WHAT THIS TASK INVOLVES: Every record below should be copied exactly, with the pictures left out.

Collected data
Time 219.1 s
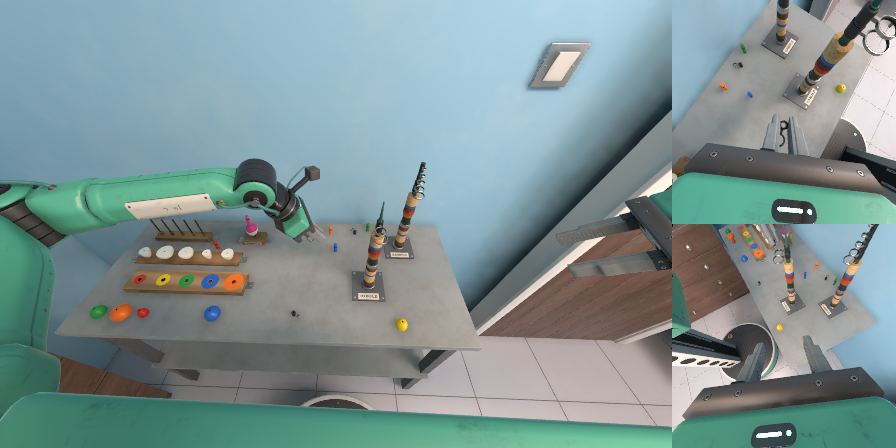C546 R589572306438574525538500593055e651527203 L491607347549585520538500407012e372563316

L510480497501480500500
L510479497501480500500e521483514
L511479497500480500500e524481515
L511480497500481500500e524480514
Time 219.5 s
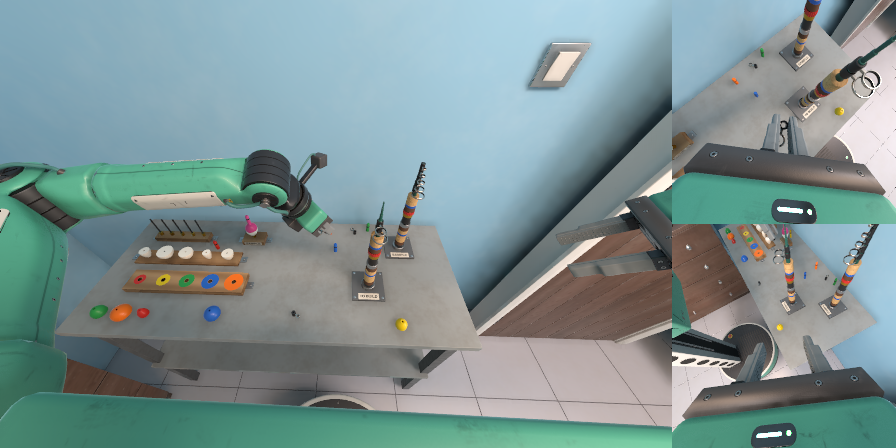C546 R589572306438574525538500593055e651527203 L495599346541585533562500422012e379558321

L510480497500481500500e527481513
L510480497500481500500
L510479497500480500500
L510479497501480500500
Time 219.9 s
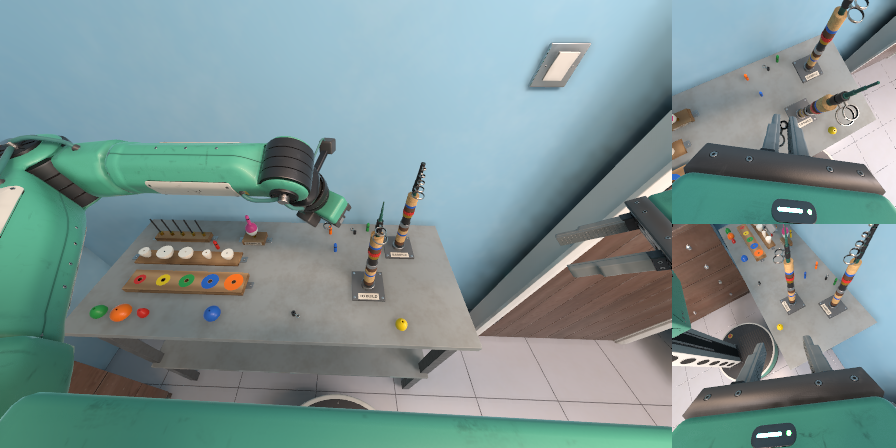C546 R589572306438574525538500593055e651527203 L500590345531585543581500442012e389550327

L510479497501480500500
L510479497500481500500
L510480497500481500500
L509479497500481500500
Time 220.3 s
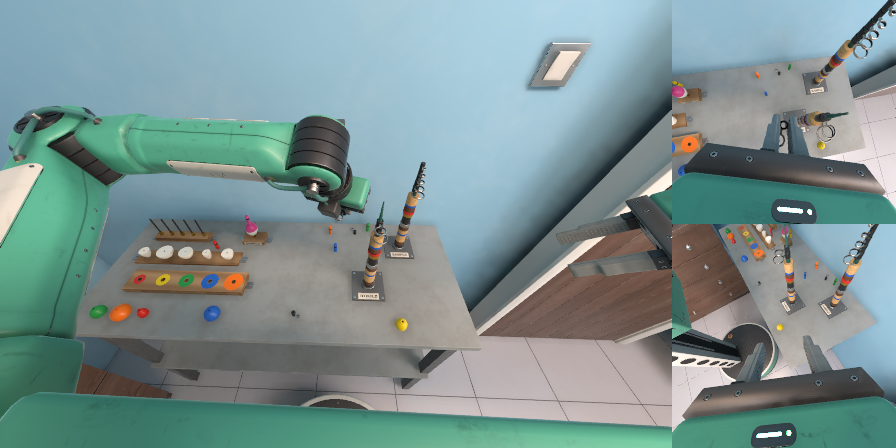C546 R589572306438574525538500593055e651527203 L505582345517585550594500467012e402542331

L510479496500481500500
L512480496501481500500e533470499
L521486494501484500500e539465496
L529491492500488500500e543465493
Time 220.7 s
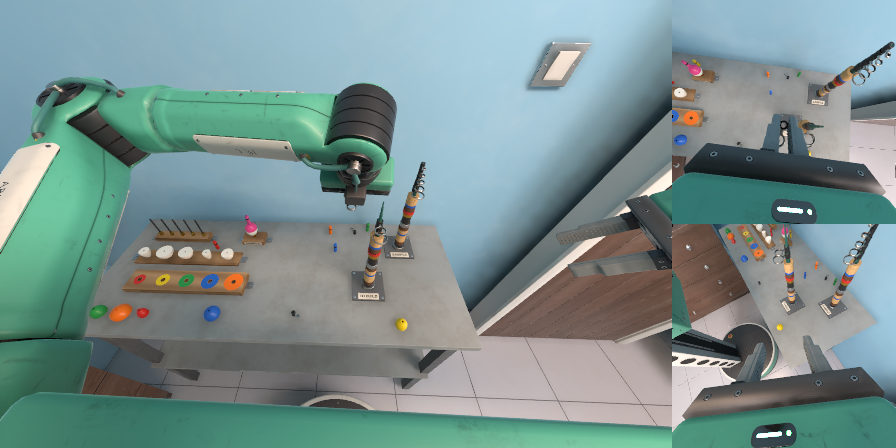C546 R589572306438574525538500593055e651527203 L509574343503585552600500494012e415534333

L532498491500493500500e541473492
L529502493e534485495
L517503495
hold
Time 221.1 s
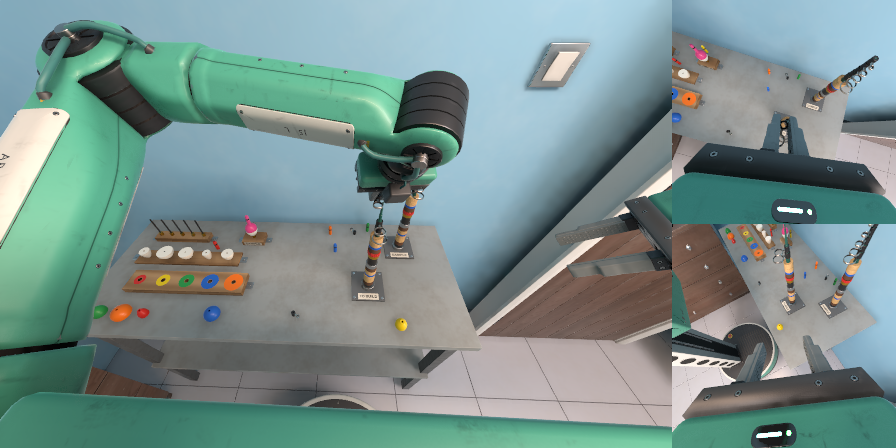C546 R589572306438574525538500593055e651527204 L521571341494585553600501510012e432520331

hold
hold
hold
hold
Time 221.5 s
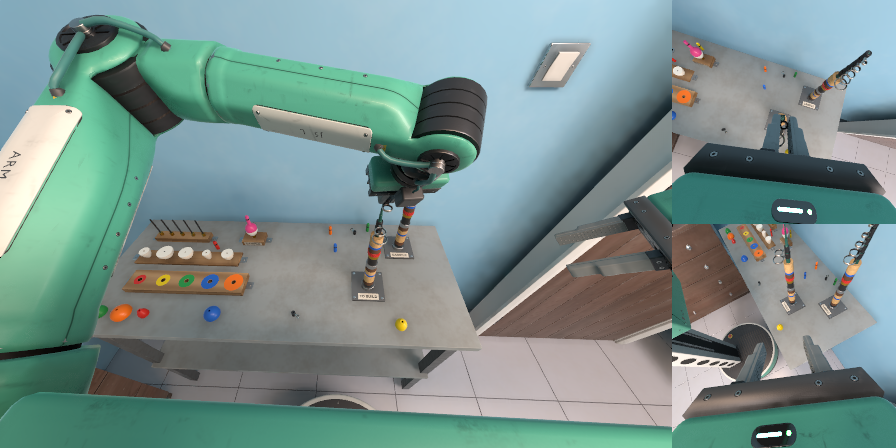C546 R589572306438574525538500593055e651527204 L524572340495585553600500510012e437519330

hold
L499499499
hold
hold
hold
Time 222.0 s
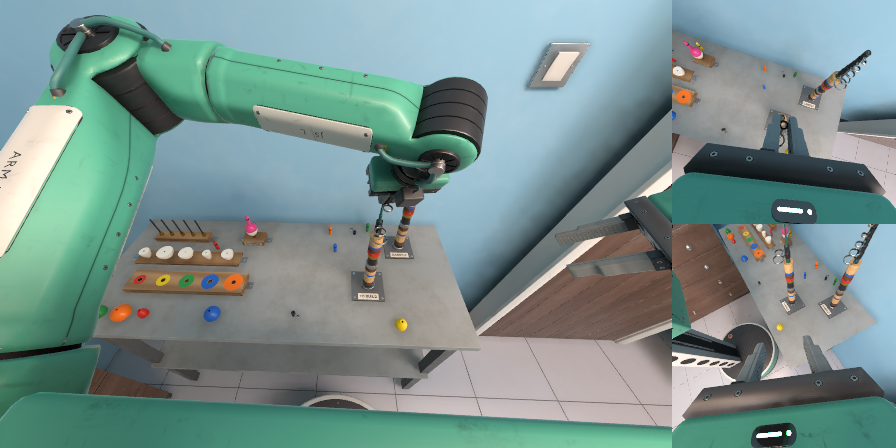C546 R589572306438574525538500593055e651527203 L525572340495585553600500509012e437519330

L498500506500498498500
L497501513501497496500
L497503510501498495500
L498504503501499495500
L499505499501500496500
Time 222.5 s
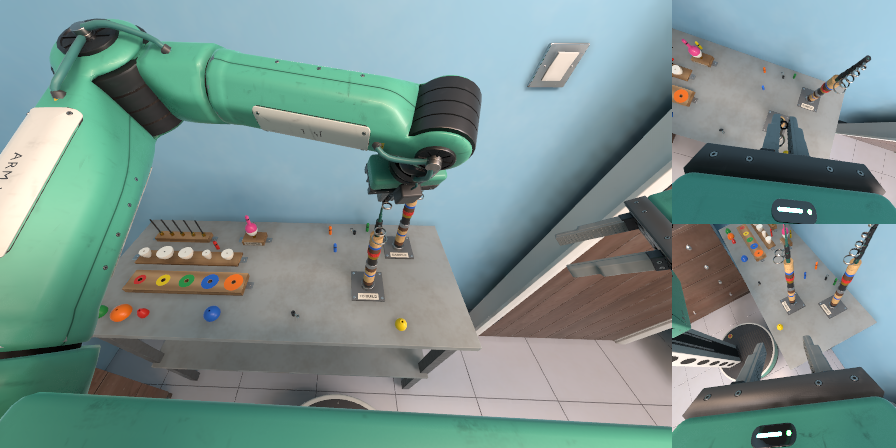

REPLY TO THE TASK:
Time 219.1 s
C546 R589572306438574525538500593055e651527203 L491607347549585520538500407012e372563316

L510480497501480500500
L510479497501480500500e521483514
L511479497500480500500e524481515
L511480497500481500500e524480514
Time 219.5 s
C546 R589572306438574525538500593055e651527203 L495599346541585533562500422012e379558321

L510480497500481500500e527481513
L510480497500481500500
L510479497500480500500
L510479497501480500500
Time 219.9 s
C546 R589572306438574525538500593055e651527203 L500590345531585543581500442012e389550327

L510479497501480500500
L510479497500481500500
L510480497500481500500
L509479497500481500500
Time 220.3 s
C546 R589572306438574525538500593055e651527203 L505582345517585550594500467012e402542331

L510479496500481500500
L512480496501481500500e533470499
L521486494501484500500e539465496
L529491492500488500500e543465493
Time 220.7 s
C546 R589572306438574525538500593055e651527203 L509574343503585552600500494012e415534333

L532498491500493500500e541473492
L529502493e534485495
L517503495
hold
Time 221.1 s
C546 R589572306438574525538500593055e651527204 L521571341494585553600501510012e432520331

hold
hold
hold
hold
Time 221.5 s
C546 R589572306438574525538500593055e651527204 L524572340495585553600500510012e437519330

hold
L499499499
hold
hold
hold
Time 222.0 s
C546 R589572306438574525538500593055e651527203 L525572340495585553600500509012e437519330

L498500506500498498500
L497501513501497496500
L497503510501498495500
L498504503501499495500
L499505499501500496500
Time 222.5 s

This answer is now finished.